The following test does the following:

  1. Creates a off-heap WritableMemory and preloads it with 4GB of consecutive longs as a candidate source.
  2. Creates an empty file, and maps it to a memory-mapped space also of 4GB as the destination.
  3. Copies the source to the destination in a single operation.
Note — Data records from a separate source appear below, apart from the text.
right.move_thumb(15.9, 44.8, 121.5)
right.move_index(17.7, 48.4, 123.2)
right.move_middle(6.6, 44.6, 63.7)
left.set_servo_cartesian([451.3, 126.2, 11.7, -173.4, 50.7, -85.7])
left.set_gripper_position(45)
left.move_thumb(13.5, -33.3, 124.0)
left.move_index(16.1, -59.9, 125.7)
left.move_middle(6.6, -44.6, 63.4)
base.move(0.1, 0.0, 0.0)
No extra copies required.
    @Test
    public void copyOffHeapToMemoryMappedFile() throws Exception {
      long bytes = 1L << 32; //4GB
      long longs = bytes >>> 3;
  
      File file = new File("TestFile.bin");
      if (file.exists()) { file.delete(); }
      assert file.createNewFile();
      assert file.setWritable(true, false);
      assert file.isFile();
      file.deleteOnExit();  //comment out if you want to examine the file.
  
      try (
          WritableMapHandle dstHandle
            = WritableMemory.writableMap(file, 0, bytes, ByteOrder.nativeOrder());
          WritableDirectHandle srcHandle = WritableMemory.allocateDirect(bytes)) {
  
        WritableMemory dstMem = dstHandle.get();
        WritableMemory srcMem = srcHandle.get();
  
        for (long i = 0; i < (longs); i++) {
          srcMem.putLong(i << 3, i); //load source with consecutive longs
        }
  
        srcMem.copyTo(0, dstMem, 0, srcMem.getCapacity()); //off-heap to off-heap copy
  
        dstHandle.force(); //push any remaining to the file
  
        //check end value
        assertEquals(dstMem.getLong((longs - 1L) << 3), longs - 1L);
      }
    }

Regions and WritableRegions

Similar to the ByteBuffer slice(), one can create a region or writable region, which is a view into the same underlying resource.

    @Test
    public void checkRORegions() {
      int n = 16;
      int n2 = n / 2;
      long[] arr = new long[n];
      for (int i = 0; i < n; i++) { arr[i] = i; }
      Memory mem = Memory.wrap(arr);
      Memory reg = mem.region(n2 * 8, n2 * 8);
      for (int i = 0; i < n2; i++) {
        assertEquals(reg.getLong(i * 8), i + n2);
      }
    }